The Partial Setting Aside of Israel Part 2
Introduction:
The temporary setting aside of Israel brought Gentile blessing and Jewish jealousy. And when the Gentiles became the people of blessing, it was to provoke the Jews to jealousy so that they would say, “How is it that we are the punished? How is it that we are the chastened? How is it that we are the abused?” And that’s how it’s been through their history since the rejection of Christ, hasn’t it? From the 70 A.D. desolation of Jerusalem by the Romans right up until modern times, they have been a people under tremendous persecution and pressure through all these centuries. And the church of Jesus Christ has been the blessed and Israel has been the chastened. And it is to provoke them to jealousy that they might be drawn back to God and back to Christ to the roots of blessing.
“My heart’s desire and prayer is for Israel that they may be saved,” he said that at the beginning of chapter 9, the beginning of chapter 10. And so he says I’m happy to be the Apostle to the Gentiles and I’m happy to see Gentiles embrace the faith but my greater goal is that in Gentiles’ salvation there will come Jewish jealousy and some of them might be saved who are of my own flesh. And then in verse 15 he says, “For if the casting away of them is the reconciling of the world, what will the receiving of them be but life from the dead.” That is the resurrection of the whole world into millennial glory. The deliverance of suffering creation, as he talked about in Romans 8 where the creation waits for the manifestation of the sons of God, where it longs for the great reversal of the curse that comes in millennial glory.
“Of the first fruits of your dough … d-o-u-g-h, referring to that which they would use to make bread … of the first fruits of your dough you shall give to the Lord and heave offering in your generation.” In other words, the objective was that each time dough was prepared for baking bread among the Jewish people, a little piece of that dough was pulled off the larger portion and that little piece of dough was to be given to the Lord which is to say it was taken to the temple or it was given to the priest. And it became sustenance for the priest.

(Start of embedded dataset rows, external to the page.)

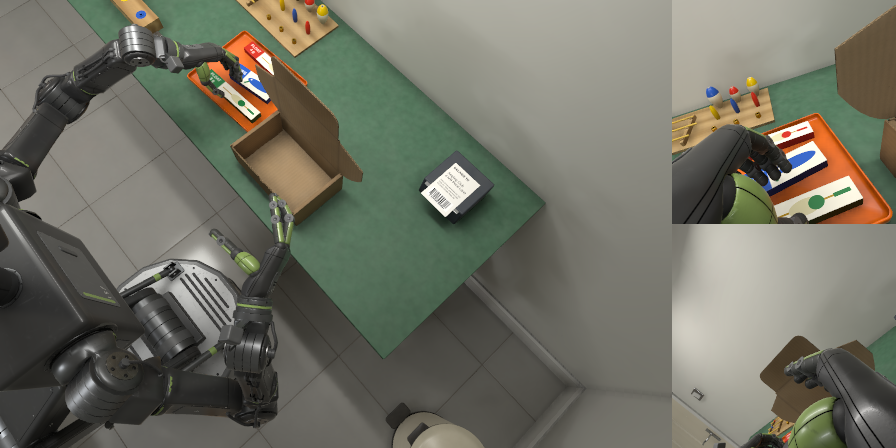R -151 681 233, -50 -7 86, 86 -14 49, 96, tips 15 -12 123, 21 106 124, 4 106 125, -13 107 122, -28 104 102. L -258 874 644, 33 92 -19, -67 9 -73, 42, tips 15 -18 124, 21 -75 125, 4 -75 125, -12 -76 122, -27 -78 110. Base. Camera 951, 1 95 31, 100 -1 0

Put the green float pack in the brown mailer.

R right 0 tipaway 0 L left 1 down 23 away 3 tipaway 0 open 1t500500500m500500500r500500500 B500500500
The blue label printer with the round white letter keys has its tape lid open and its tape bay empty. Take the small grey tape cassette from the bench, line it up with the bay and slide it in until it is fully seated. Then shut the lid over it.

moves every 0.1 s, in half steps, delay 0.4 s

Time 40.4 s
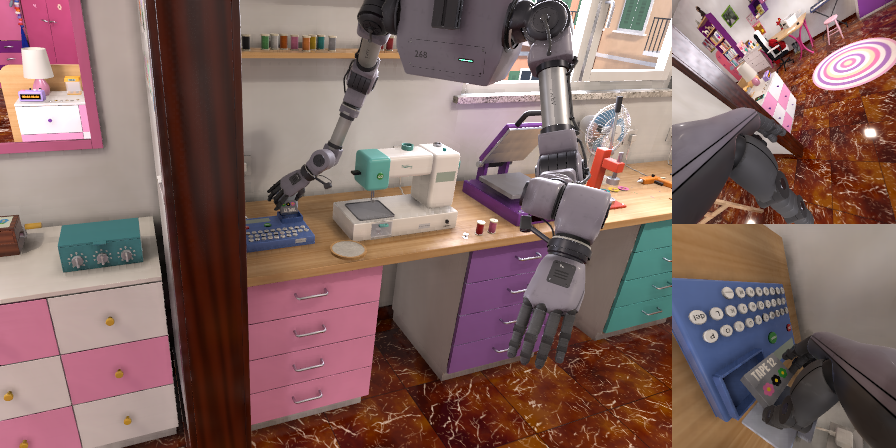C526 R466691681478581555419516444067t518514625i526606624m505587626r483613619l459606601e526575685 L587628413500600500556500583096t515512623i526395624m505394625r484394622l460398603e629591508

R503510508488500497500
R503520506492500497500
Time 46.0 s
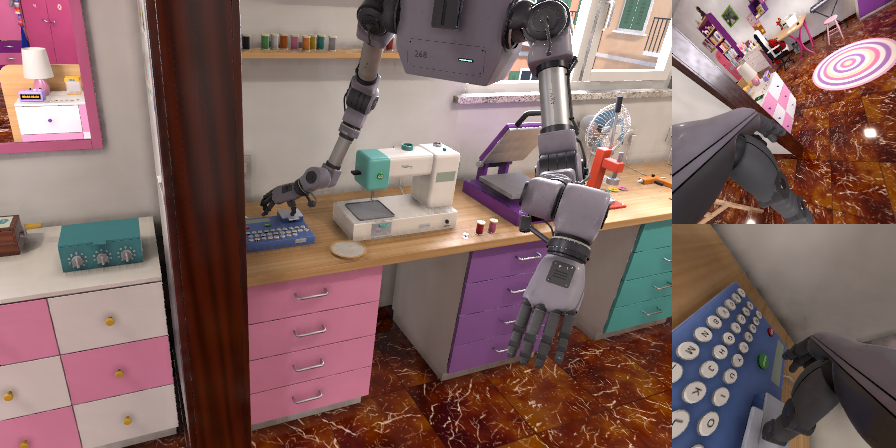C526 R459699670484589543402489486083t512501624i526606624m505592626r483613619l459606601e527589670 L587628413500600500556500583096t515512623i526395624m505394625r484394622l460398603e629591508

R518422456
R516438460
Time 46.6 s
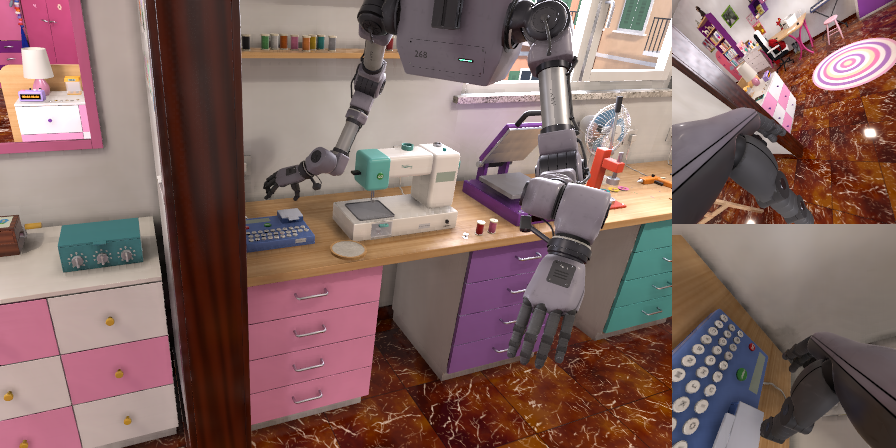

All the dough then was dedicated in the act of giving a small portion. It was a way of saying, “Thank You, I realize this is Your provision, all of it. I offer it back to You in the sense that as it nourishes my body, I offer myself to You. I want it to nourish me to do Your will and Your purpose and the things that would honor Your holy name.” And each little piece was a symbol of the dedication of the whole. And that’s what he’s saying. If the first fruit is set apart, and “holy” here means set apart, consecrated, devoted to God, separated, if you will, the idea of consecrated from profane use to the use of God, he says if the first fruits is set apart then the whole lump is consecrated. See that? If the first fruits is set apart, it is saying the whole lump is consecrated. That is the sense.
Now what is Paul intending by these analogies? Just this, and it’s just a beautiful thought. If one portion of the Jewish people are consecrated to the Lord, then all the rest must be also. You got it? And who were the firstfruits? Abraham, Isaac, Jacob, Joseph … the fathers, the patriarchs. And I believe he has, of course, here mainly in mind Abraham. And if God set apart the firstfruits, then He was setting apart the whole lump. And if God set apart the root who was Abraham, then He’s setting apart the branches. In other words, this is Paul’s way of saying, “You Jews know very well that a part of a thing consecrated intends to say that the whole is consecrated. And if God sets apart the root and God sets apart the firstfruit in the case of Abraham and the fathers, it is to say that He has consecrated to Himself the whole.” It’s a beautiful thought.
“There cannot be irremediable rejection of Israel. The holiness of the theocratic consecration is not abolished and will one day be vindicated in Israel’s fullness and restoration,”
And so what would happen would be this. They would cut off the unproductive old branches and in the process of grafting, even as people do today, graft in a scion, s-c-i-o-n, or a shoot from a wild olive tree that would be very productive. And the strength of those old roots and mingled with the strength of that new life at the branch would create a new kind of productivity. And the analogy is lucid. The trunk, if you were, is the trunk of blessing, the trunk of special relationship to the living God. And the branches are Israel. You might compare Jeremiah 11 verses 16 and 17 or Hosea 14:6, and Israel was the original set of branches on the trunk of blessing, the trunk of covenant blessing. But Israel in unbelief became unproductive and so God came along and cut the branches off, right? And grafted in … and who is the wild olive grafted in? Gentiles … very clearly, Gentiles.
We have come to be a people of blessing. We are the spiritual children of Abraham, are we not? We have entered into the blessing of Abraham because we’ve become spiritual children of Abraham. And covenant blessing that flowed through Abraham has flowed to us, as it were, because of the grafting on.
In the parable of Matthew 22, the Lord says, “Since the people who were supposed to come to the wedding won’t come, you go out and get anybody who will come.” And in chapter 21 He says, “The people who should have accepted My prophets and My Son slew them so I’m going to take the Kingdom from them and give it to another people who are worthy of it.” And that’s the grafting in of the church, the grafting in of the Gentiles.